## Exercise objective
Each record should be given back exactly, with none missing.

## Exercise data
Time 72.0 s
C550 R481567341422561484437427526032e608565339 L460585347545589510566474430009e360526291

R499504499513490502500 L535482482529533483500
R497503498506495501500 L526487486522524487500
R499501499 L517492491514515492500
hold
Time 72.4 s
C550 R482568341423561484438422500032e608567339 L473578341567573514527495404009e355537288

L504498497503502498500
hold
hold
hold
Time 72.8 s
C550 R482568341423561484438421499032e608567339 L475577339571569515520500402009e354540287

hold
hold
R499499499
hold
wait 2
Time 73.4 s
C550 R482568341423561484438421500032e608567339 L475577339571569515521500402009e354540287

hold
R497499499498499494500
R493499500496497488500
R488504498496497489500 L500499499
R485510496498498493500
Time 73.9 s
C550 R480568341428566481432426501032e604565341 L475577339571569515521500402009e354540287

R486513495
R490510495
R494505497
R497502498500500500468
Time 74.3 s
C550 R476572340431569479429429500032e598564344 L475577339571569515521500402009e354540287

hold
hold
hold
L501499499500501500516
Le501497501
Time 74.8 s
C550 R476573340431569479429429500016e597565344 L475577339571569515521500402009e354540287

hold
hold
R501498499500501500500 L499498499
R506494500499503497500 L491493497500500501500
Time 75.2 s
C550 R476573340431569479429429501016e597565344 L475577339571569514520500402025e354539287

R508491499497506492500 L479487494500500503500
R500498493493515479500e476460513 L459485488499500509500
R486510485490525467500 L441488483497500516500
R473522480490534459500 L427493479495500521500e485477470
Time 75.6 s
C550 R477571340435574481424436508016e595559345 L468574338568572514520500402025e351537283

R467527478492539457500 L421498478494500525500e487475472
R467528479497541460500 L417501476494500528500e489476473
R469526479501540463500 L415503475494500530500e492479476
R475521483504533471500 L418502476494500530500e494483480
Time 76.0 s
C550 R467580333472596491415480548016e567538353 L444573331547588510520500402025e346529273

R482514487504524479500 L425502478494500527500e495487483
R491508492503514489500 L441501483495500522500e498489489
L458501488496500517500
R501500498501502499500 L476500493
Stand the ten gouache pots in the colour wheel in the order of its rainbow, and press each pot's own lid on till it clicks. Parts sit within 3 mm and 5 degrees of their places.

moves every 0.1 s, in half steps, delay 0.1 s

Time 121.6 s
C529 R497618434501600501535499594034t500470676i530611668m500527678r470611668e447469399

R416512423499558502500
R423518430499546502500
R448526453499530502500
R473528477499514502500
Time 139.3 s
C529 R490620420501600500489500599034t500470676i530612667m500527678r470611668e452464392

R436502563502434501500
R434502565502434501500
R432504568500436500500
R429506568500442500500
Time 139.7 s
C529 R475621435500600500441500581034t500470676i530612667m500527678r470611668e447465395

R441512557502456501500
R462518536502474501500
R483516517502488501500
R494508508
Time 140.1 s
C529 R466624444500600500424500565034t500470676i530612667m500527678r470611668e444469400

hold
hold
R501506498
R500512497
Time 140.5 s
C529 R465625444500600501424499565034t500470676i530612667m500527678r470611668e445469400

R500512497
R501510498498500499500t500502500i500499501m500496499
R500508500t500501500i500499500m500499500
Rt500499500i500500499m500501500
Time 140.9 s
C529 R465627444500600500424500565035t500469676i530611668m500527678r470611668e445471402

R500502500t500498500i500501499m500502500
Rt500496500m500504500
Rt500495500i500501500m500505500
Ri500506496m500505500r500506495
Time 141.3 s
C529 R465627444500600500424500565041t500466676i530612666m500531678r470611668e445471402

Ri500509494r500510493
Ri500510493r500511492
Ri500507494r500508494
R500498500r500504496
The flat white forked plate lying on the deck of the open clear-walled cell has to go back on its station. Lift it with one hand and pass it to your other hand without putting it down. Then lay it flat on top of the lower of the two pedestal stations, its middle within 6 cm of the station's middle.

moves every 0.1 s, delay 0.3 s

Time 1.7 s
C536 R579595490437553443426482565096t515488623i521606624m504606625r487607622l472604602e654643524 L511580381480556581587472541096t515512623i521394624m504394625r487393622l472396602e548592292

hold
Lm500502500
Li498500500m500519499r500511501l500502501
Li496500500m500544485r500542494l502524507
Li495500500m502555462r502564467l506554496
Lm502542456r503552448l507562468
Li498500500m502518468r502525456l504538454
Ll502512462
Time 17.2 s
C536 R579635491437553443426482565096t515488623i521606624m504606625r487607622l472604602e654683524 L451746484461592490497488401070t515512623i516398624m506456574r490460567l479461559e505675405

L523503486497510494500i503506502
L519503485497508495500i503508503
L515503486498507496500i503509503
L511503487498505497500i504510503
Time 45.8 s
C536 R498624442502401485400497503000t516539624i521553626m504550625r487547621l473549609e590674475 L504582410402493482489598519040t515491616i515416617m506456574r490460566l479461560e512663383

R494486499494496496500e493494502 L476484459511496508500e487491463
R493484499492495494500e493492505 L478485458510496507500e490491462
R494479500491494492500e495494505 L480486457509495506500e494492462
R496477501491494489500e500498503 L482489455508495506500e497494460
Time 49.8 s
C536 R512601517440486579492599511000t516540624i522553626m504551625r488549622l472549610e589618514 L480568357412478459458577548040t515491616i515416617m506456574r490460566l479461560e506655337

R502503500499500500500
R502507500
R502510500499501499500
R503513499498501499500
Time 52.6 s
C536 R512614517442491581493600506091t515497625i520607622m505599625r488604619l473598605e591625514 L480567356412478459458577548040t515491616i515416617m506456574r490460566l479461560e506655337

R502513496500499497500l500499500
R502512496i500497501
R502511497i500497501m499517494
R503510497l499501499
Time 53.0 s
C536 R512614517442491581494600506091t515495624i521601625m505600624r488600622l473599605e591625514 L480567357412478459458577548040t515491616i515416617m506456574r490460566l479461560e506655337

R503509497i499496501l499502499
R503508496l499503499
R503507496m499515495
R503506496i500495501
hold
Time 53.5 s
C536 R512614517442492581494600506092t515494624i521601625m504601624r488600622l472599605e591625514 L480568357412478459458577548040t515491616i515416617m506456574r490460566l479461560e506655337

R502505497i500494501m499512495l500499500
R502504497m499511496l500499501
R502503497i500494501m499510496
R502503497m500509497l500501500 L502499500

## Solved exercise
Time 72.0 s
C550 R481567341422561484437427526032e608565339 L460585347545589510566474430009e360526291

R499504499513490502500 L535482482529533483500
R497503498506495501500 L526487486522524487500
R499501499 L517492491514515492500
hold
Time 72.4 s
C550 R482568341423561484438422500032e608567339 L473578341567573514527495404009e355537288

L504498497503502498500
hold
hold
hold
Time 72.8 s
C550 R482568341423561484438421499032e608567339 L475577339571569515520500402009e354540287

hold
hold
R499499499
hold
wait 2
Time 73.4 s
C550 R482568341423561484438421500032e608567339 L475577339571569515521500402009e354540287

hold
R497499499498499494500
R493499500496497488500
R488504498496497489500 L500499499
R485510496498498493500
Time 73.9 s
C550 R480568341428566481432426501032e604565341 L475577339571569515521500402009e354540287

R486513495
R490510495
R494505497
R497502498500500500468
Time 74.3 s
C550 R476572340431569479429429500032e598564344 L475577339571569515521500402009e354540287

hold
hold
hold
L501499499500501500516
Le501497501
Time 74.8 s
C550 R476573340431569479429429500016e597565344 L475577339571569515521500402009e354540287

hold
hold
R501498499500501500500 L499498499
R506494500499503497500 L491493497500500501500
Time 75.2 s
C550 R476573340431569479429429501016e597565344 L475577339571569514520500402025e354539287

R508491499497506492500 L479487494500500503500
R500498493493515479500e476460513 L459485488499500509500
R486510485490525467500 L441488483497500516500
R473522480490534459500 L427493479495500521500e485477470
Time 75.6 s
C550 R477571340435574481424436508016e595559345 L468574338568572514520500402025e351537283

R467527478492539457500 L421498478494500525500e487475472
R467528479497541460500 L417501476494500528500e489476473
R469526479501540463500 L415503475494500530500e492479476
R475521483504533471500 L418502476494500530500e494483480
Time 76.0 s
C550 R467580333472596491415480548016e567538353 L444573331547588510520500402025e346529273

R482514487504524479500 L425502478494500527500e495487483
R491508492503514489500 L441501483495500522500e498489489
L458501488496500517500
R501500498501502499500 L476500493
Stand the ten gouache pots in the colour wheel in the order of its rainbow, and press each pot's own lid on till it clicks. Parts sit within 3 mm and 5 degrees of their places.

moves every 0.1 s, in half steps, delay 0.1 s

Time 121.6 s
C529 R497618434501600501535499594034t500470676i530611668m500527678r470611668e447469399

R416512423499558502500
R423518430499546502500
R448526453499530502500
R473528477499514502500
Time 139.3 s
C529 R490620420501600500489500599034t500470676i530612667m500527678r470611668e452464392

R436502563502434501500
R434502565502434501500
R432504568500436500500
R429506568500442500500
Time 139.7 s
C529 R475621435500600500441500581034t500470676i530612667m500527678r470611668e447465395

R441512557502456501500
R462518536502474501500
R483516517502488501500
R494508508
Time 140.1 s
C529 R466624444500600500424500565034t500470676i530612667m500527678r470611668e444469400

hold
hold
R501506498
R500512497
Time 140.5 s
C529 R465625444500600501424499565034t500470676i530612667m500527678r470611668e445469400

R500512497
R501510498498500499500t500502500i500499501m500496499
R500508500t500501500i500499500m500499500
Rt500499500i500500499m500501500
Time 140.9 s
C529 R465627444500600500424500565035t500469676i530611668m500527678r470611668e445471402

R500502500t500498500i500501499m500502500
Rt500496500m500504500
Rt500495500i500501500m500505500
Ri500506496m500505500r500506495
Time 141.3 s
C529 R465627444500600500424500565041t500466676i530612666m500531678r470611668e445471402

Ri500509494r500510493
Ri500510493r500511492
Ri500507494r500508494
R500498500r500504496
The flat white forked plate lying on the deck of the open clear-walled cell has to go back on its station. Lift it with one hand and pass it to your other hand without putting it down. Then lay it flat on top of the lower of the two pedestal stations, its middle within 6 cm of the station's middle.

moves every 0.1 s, delay 0.3 s

Time 1.7 s
C536 R579595490437553443426482565096t515488623i521606624m504606625r487607622l472604602e654643524 L511580381480556581587472541096t515512623i521394624m504394625r487393622l472396602e548592292

hold
Lm500502500
Li498500500m500519499r500511501l500502501
Li496500500m500544485r500542494l502524507
Li495500500m502555462r502564467l506554496
Lm502542456r503552448l507562468
Li498500500m502518468r502525456l504538454
Ll502512462
Time 17.2 s
C536 R579635491437553443426482565096t515488623i521606624m504606625r487607622l472604602e654683524 L451746484461592490497488401070t515512623i516398624m506456574r490460567l479461559e505675405

L523503486497510494500i503506502
L519503485497508495500i503508503
L515503486498507496500i503509503
L511503487498505497500i504510503
Time 45.8 s
C536 R498624442502401485400497503000t516539624i521553626m504550625r487547621l473549609e590674475 L504582410402493482489598519040t515491616i515416617m506456574r490460566l479461560e512663383

R494486499494496496500e493494502 L476484459511496508500e487491463
R493484499492495494500e493492505 L478485458510496507500e490491462
R494479500491494492500e495494505 L480486457509495506500e494492462
R496477501491494489500e500498503 L482489455508495506500e497494460
Time 49.8 s
C536 R512601517440486579492599511000t516540624i522553626m504551625r488549622l472549610e589618514 L480568357412478459458577548040t515491616i515416617m506456574r490460566l479461560e506655337

R502503500499500500500
R502507500
R502510500499501499500
R503513499498501499500
Time 52.6 s
C536 R512614517442491581493600506091t515497625i520607622m505599625r488604619l473598605e591625514 L480567356412478459458577548040t515491616i515416617m506456574r490460566l479461560e506655337

R502513496500499497500l500499500
R502512496i500497501
R502511497i500497501m499517494
R503510497l499501499
Time 53.0 s
C536 R512614517442491581494600506091t515495624i521601625m505600624r488600622l473599605e591625514 L480567357412478459458577548040t515491616i515416617m506456574r490460566l479461560e506655337

R503509497i499496501l499502499
R503508496l499503499
R503507496m499515495
R503506496i500495501
hold
Time 53.5 s
C536 R512614517442492581494600506092t515494624i521601625m504601624r488600622l472599605e591625514 L480568357412478459458577548040t515491616i515416617m506456574r490460566l479461560e506655337

R502505497i500494501m499512495l500499500
R502504497m499511496l500499501
R502503497i500494501m499510496
R502503497m500509497l500501500 L502499500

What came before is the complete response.